Problem:

Applications using Redisson MapCache began throwing RedisResponseTimeoutException errors (client timeout = 3000 ms) during eviction activity. Errors were raised while executing EVALSHA with context pointing to org.redisson.eviction.MapCacheEvictionTask; application threads were reporting “Unable to evict elements” outputs correlated with redisson-timer-* threads.

Environment details: a Redis Cluster (client traffic on shard port 7000) served multiple integration environments from the same cluster under high JVM concurrency. Redis SLOWLOG samples consistently showed EVALSHA entries for MapCache-related scripts with execution times from ~10 ms up to 140+ ms. Script payloads contained large serialized binary values (hundreds of KB to ~2 MB, e.g., PDF content) and included SPUBLISH calls executed inside the Lua scripts.

Process:

Step 1: Intake — reproduce scope from client report

Client-provided symptoms, configuration snapshots and slowlog extracts were collected and inspected. The collected artifacts confirmed frequent EVALSHA entries tied to MapCache eviction, a 3s client timeout, multiple JVM clients, and large value sizes. This established the operational window and showed the problem affected eviction paths rather than generic network instability.

Step 2: Slowlog and payload analysis

Slowlog samples were examined for command distribution, script SHA identifiers, execution time distribution, and parameter patterns. Discovery: EVALSHA dominated slowlog during incident windows and scripts carried the large serialized payloads as parameters. The presence of SPUBLISH inside the same Lua execution was noted. This indicated server-side command execution latency (not transport-level packet loss) was the primary cause.

Step 3: Redis configuration and runtime metrics review

Redis configuration files and runtime INFO outputs were reviewed for persistence, cluster settings, and IO threading. Configuration appeared standard (persistence disabled in supplied snapshot; cluster mode enabled; IO threads present). CPU and instantaneous_ops_per_sec were reviewed where available. Finding: no misconfiguration explained prolonged Lua blocking; single-threaded script execution semantics remained the limiting factor.

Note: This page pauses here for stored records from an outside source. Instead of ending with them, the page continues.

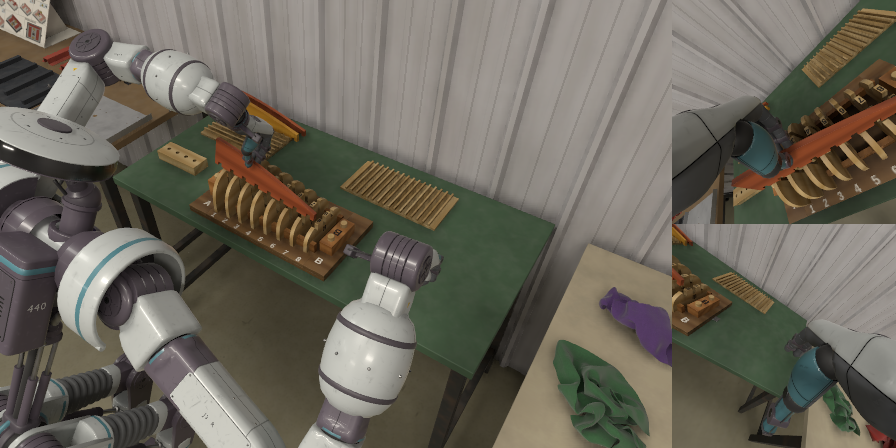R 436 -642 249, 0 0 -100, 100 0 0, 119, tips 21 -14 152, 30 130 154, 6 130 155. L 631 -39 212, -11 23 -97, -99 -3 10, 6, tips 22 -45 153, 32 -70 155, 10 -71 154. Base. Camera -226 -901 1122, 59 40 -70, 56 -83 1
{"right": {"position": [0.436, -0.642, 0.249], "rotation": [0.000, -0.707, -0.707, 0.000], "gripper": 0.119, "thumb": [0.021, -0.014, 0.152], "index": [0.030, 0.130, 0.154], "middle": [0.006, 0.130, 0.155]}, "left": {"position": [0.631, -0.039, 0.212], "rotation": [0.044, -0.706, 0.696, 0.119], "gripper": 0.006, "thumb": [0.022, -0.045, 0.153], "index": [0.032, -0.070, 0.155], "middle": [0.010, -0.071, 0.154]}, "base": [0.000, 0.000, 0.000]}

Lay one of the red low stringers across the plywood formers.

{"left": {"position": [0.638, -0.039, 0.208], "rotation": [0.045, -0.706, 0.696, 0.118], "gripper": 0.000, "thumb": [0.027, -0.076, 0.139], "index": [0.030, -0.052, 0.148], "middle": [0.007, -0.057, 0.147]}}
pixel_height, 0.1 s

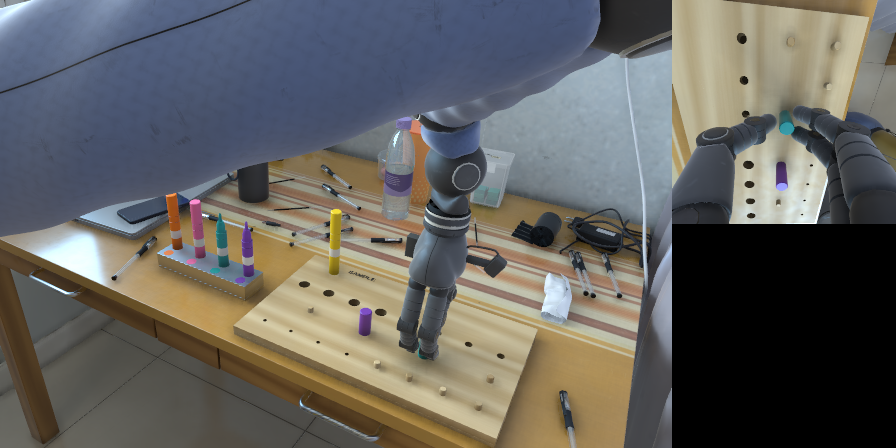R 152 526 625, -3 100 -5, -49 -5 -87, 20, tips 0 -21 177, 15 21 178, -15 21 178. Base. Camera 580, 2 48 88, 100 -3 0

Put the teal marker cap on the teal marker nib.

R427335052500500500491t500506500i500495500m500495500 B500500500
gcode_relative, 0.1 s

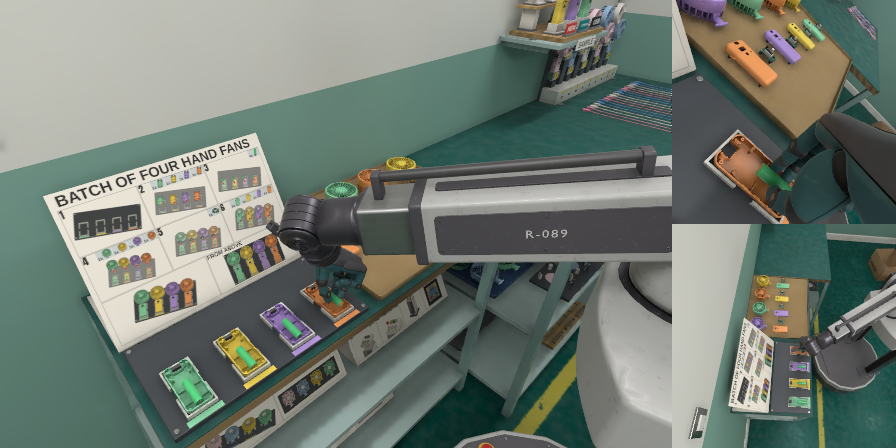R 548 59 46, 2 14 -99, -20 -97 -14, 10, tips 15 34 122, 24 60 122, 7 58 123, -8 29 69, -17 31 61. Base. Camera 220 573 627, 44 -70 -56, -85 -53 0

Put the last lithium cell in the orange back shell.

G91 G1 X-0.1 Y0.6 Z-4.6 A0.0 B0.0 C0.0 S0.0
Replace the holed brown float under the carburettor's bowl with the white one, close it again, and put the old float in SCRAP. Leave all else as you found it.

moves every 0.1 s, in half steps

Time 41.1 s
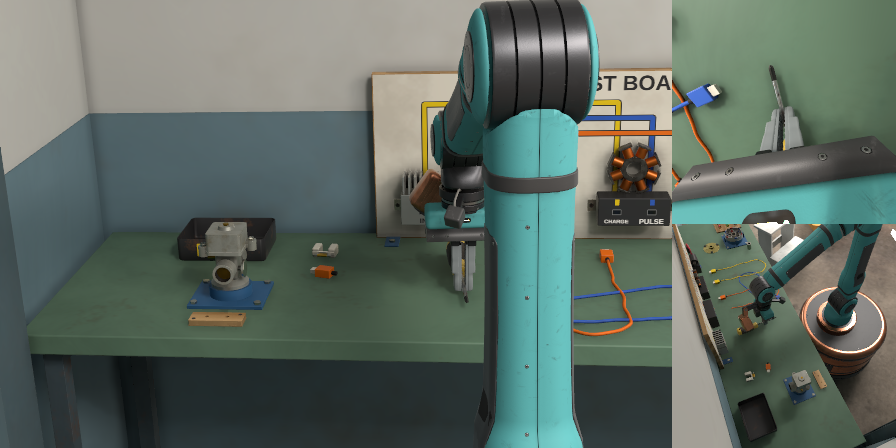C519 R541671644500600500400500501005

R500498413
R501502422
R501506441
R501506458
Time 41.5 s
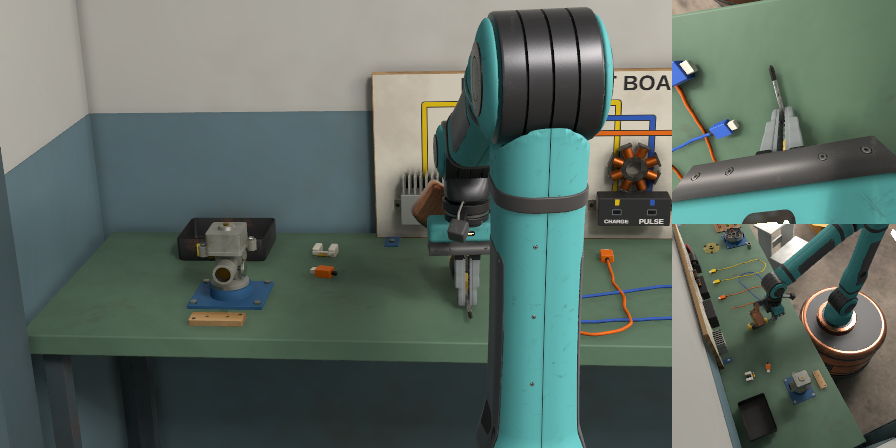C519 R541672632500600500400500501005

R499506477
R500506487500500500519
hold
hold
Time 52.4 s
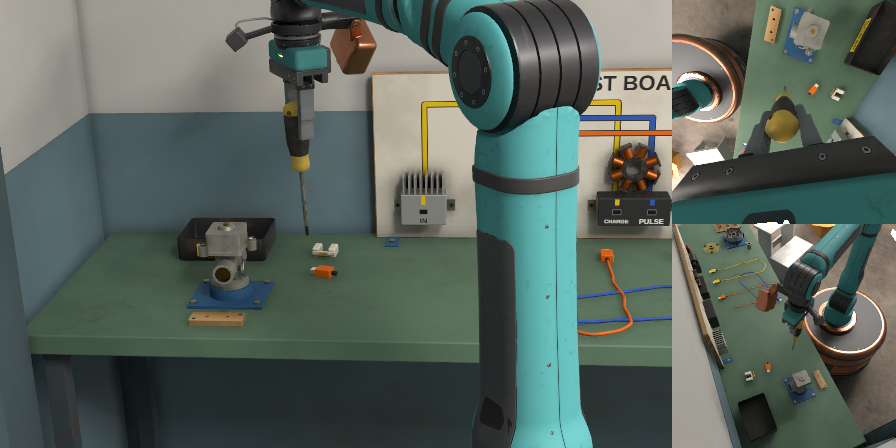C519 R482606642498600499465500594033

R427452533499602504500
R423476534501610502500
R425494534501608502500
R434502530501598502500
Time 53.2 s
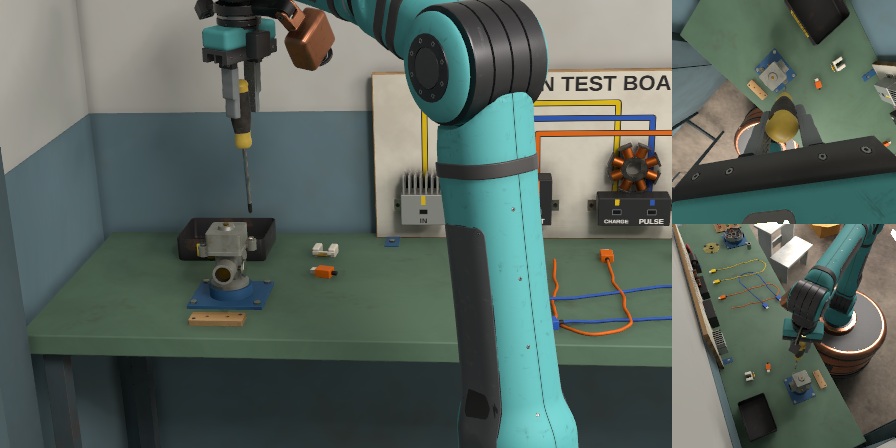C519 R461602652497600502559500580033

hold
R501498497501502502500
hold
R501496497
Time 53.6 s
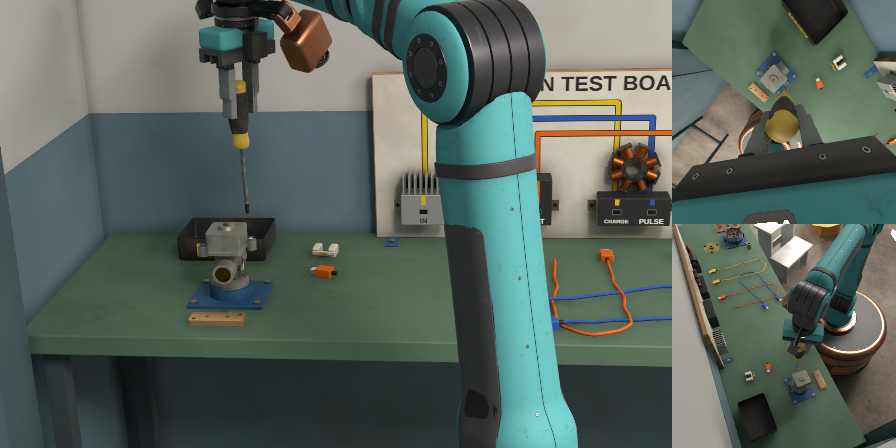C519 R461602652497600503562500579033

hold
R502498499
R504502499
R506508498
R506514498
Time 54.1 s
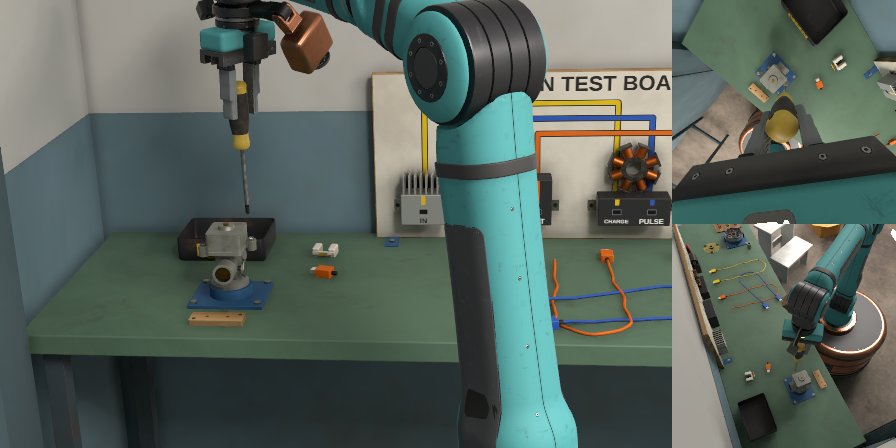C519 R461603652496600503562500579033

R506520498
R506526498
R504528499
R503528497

Step 4: Execution model and contention validation

LUA single-threaded execution behavior was cross-referenced with the observed concurrent invocation pattern. Multiple environments invoking MapCache eviction concurrently, each passing multi-hundred-KB to multi-MB payloads into Lua, was determined to create serializable blocking on the Redis event loop. This mapping explained how tens-to-hundreds of millisecond script runs queued other workload and exceeded the 3s client timeout under sustained concurrency.

Step 5: Mitigation design and verification planning

Options were evaluated and prioritized for short- and long-term impact: short-term changes (increase client timeout threshold and reduce eviction frequency) to reduce immediate errors; medium/long-term architecture changes (remove large binaries from Redis, store only metadata/URLs in Redis, compress or segment values) to eliminate large-payload Lua execution. Monitoring plan finalized (SLOWLOG, INFO commandstats, LATENCY, blocked_clients, CPU). This step led directly to implementation choices described in the Solution.

Solution:

Large binary documents were removed from Redis and migrated to external object storage; Redis now stores lightweight metadata and object references (IDs/URLs) instead of multi-hundred-KB/MB blobs. MapCache eviction was reconfigured to operate on metadata-only keys, and heavy post-eviction actions (pub/sub notifications) were moved out of Lua into asynchronous application-side handlers where atomicity was not required. A temporary client-side timeout increase and reduced eviction frequency were applied during migration. Additional monitoring was enabled (SLOWLOG sampling, INFO commandstats, LATENCY DOCTOR, blocked_clients, and node CPU).

Architecturally, this reduces the size of parameters passed into Redis Lua scripts and the amount of memory copying and CPU work Redis must do during eviction, which avoids long single-threaded script runs and the resulting command queueing.

Conclusion:

Post-change observation showed a marked reduction in EVALSHA-dominated slowlog entries, median Lua execution times decreased to single-digit milliseconds for eviction scripts, and RedisResponseTimeoutException occurrences fell to near-zero. System stability improved by removing large-object processing from Redis and by isolating eviction logic from heavy payload handling, mitigating the single-threaded Lua blocking risk.